Em oposição à impulsividade do Id, temos o poder refreador do Superego, formado pela interiorização dos princípios e regras morais impostas pelo meio em que se vive. Também esta instância é inconsciente, e participa com um sentido de punição e de limitação à ação do Id.

Entre ambos, habita o Ego. Esta é uma instância consciente, racional, que busca estabelecer um equilíbrio entre o poder impulsivo do Id e a ação restritiva do Superego. Com isso, o Ego impede que haja o predomínio de uma das instâncias inconscientes sobre a outra. Um indivíduo com preponderância do Id assemelhar-se-ia a um animal, que busca atender seus instintos impensadamente; se fosse dominado pelo Superego, sofreria uma tal imobilização de suas ações que provavelmente procuraria a ocultação. Nesse sanduíche, portanto, o papel da fina camada de recheio do Ego é tornar a vida possível.



Ora, onde estavam a racionalidade do Ego e a repressão do Superego nesta hora? O assunto é muito complexo, e necessitaria de uma leitura muito mais profunda do que agora, mas vamos lá assim mesmo!
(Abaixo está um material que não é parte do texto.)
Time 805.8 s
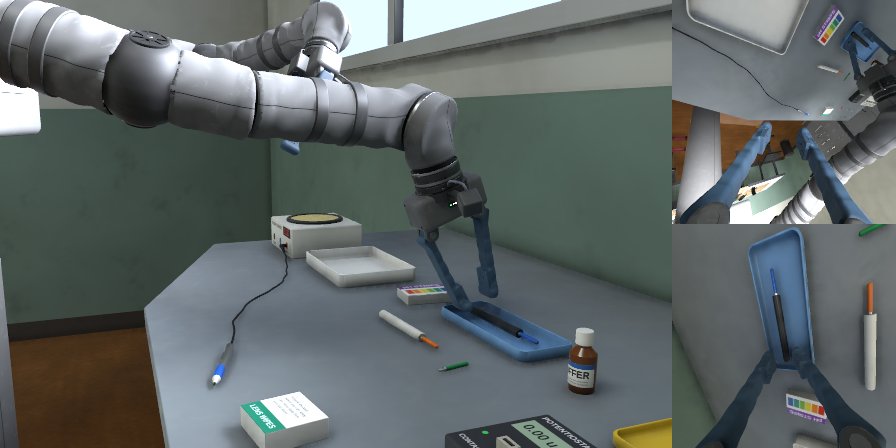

Como disse anteriormente, o Superego se forma a partir das contingências morais impostas pelo ambiente. Elas são absorvidas pelo indivíduo na medida em que suas ações, prioritariamente estabelecidas pelo Id, vão sendo reprimidas no decorrer de sua vida. O Superego breca o Id, e o faz de maneira inconsciente. Como nasce de circunstâncias externas ao indivíduo, é sumamente importante ter em mente que os freios do Superego dependem da sociedade em que se vive, e nesse ponto precisamos ter um olhar antropológico sobre a causa em questão. E, neste ponto, é preciso reconhecer que vivemos em uma cultura da violência. Vejamos alguns exemplos:

1. Em 2005, foi realizado um plebiscito para que se decidisse sobre o desarmamento. Em linhas gerais, sou contrário à consulta popular sobre temas tão pontuais, mas o recado passado foi tremendamente claro: a população brasileira prefere continuar ter à sua disposição um instrumento de defesa do que confiar na eficiência do poder institucionalizado para efetuar essa tarefa. Não discuto o resultado, mas tenho medo de que esse pensamento seja oriundo de uma tendência à violência residente no inconsciente coletivo do brasileiro;

2. Os filmes de ação estão prenhes de derramamento de sangue, de uma forma como nunca se viu antes. Não basta mais supor a situação de violência, é preciso que esta seja escancarada. Se as tripas não estão visíveis, se a cabeça não foi arrancada, se a arma não varou o corpo da vítima, não há satisfação, o filme é fraco, não é para “machos”;

3. O esporte da moda é o MMA, tanto que a própria rede Globo engoliu seus princípios e passou a transmitir estas lutas como eventos grandiosos, em que seu principal locutor é escalado para narrar as lutas. Não compreendo como esses espetáculos podem ser considerados esportes. O grande mérito do esporte está justamente em sua capacidade de exercer um combate simulado, onde a vitória não representa o massacre do adversário, mas sim a superioridade de uma das partes. Esse não é o objetivo do MMA, UFC ou coisa que o valha. O gozo só é atingido se o adversário cai desfalecido no chão. Se isso não é cultura da violência, então não sei qual é o nome.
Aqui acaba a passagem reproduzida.